To: (insert fun and in no way dated Communist Party reference here) Comrades Phil Trounstine and Jerry Roberts

From: Dave

I read with interest your dripping-with-contempt response to my criticism of your reports on the Parsky Commission.  Actually, 4/5 of the article concerned the Commission itself and not you, but I am reminded of the words of Carly Simon:

You’re so vain

You probably think this song is about you

As a regular reader of Calbuzz, I admire your sources, if not your willingness to string an entire article together based on two politicians standing next to one another smiling, as well as an over-emphasis on horse-race politics and narratives.  But clearly, you have a bit of an inflated view of your clear-eyed mission of “journalism,” and the assumed objectivity that goes with it.

Allow me to be blunt: Calitics has been writing about the Parsky Commission since December of 2008, before there was such a thing as Calbuzz.  We have followed up time and again, in particular when two weeks ago, Susan Kennedy tipped the hand of how this commission would go by stating that “Our revenue stream is way too progressive.”  So it was not exactly some kind of amazing scoop to report on a commission that has open meetings and presents all their material in public, which is why plenty of contemporaneous reports were written, based on the documents posted on the Internet that the Parsky Commission presented in anticipation of their open meeting.
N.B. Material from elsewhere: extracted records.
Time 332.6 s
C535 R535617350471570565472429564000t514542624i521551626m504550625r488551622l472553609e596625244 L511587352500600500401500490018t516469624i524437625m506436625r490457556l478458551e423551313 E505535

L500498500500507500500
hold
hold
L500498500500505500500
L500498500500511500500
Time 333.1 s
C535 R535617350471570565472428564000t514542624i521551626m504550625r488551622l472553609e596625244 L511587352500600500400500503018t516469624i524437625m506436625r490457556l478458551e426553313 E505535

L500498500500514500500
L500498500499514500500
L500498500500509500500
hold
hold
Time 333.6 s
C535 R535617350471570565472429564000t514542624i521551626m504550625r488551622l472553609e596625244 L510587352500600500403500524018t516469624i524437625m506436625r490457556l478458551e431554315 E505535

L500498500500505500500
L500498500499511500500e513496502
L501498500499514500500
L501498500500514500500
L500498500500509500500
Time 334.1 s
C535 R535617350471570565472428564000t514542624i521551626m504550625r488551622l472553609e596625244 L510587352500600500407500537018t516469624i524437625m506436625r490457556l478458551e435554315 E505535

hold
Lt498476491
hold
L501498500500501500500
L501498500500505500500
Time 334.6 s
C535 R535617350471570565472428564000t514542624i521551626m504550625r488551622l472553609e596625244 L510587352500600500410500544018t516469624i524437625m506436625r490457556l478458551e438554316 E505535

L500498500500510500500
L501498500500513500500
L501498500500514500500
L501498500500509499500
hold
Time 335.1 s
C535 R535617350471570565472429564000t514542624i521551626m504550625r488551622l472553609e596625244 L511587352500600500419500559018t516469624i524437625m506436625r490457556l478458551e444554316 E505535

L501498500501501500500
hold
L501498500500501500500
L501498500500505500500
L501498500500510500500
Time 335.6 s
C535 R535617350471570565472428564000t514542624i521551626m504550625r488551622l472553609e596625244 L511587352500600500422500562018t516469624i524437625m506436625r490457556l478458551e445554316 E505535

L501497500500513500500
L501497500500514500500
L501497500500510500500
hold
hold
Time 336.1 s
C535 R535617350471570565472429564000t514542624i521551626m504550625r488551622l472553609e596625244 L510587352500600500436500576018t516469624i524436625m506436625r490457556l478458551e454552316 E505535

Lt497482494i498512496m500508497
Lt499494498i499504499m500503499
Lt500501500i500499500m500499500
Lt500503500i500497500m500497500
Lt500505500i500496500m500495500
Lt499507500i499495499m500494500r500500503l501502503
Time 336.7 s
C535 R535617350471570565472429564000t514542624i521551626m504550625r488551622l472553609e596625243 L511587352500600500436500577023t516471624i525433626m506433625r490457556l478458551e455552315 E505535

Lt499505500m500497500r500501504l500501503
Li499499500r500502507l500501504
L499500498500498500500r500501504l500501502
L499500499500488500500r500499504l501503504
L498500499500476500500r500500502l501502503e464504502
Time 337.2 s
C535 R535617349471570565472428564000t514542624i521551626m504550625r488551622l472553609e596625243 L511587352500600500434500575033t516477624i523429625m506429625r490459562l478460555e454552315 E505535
Unlike you, I don’t pretend to hide my opinions on the very clear economic and tax policy implications of the Commission’s report behind some false veil of objectivity.  Most of my comments were directed at the report itself, and the way in which a flat tax would quite obviously shift the burden of taxation to the middle class and the poor; but I couldn’t help but notice clear language like…

the impending bankruptcy of state government should be sufficient to show players at every point of the political spectrum not only that sweeping change is needed, but also that everyone will have to compromise to keep California from sinking into the 9th Circle of Hell

…which certainly allows people, in my view, a window into how you determine the best policy, defined as the midpoint between whatever pleases those hateful hippies and the ranters on the right.  That may be a nice and quick methodology, but it’s anything but rigorous, and I’m pretty sure it’s an apt description.  After all, wasn’t one of you the communications director for Gray Davis, who was not above bold expressions of centrism and a fear of the spectre of “The Left”?  

(How did pumping out that daily message for ol’ Gray turn out, by the way?  What did that guy do after his two successful terms were up?  Just curious.)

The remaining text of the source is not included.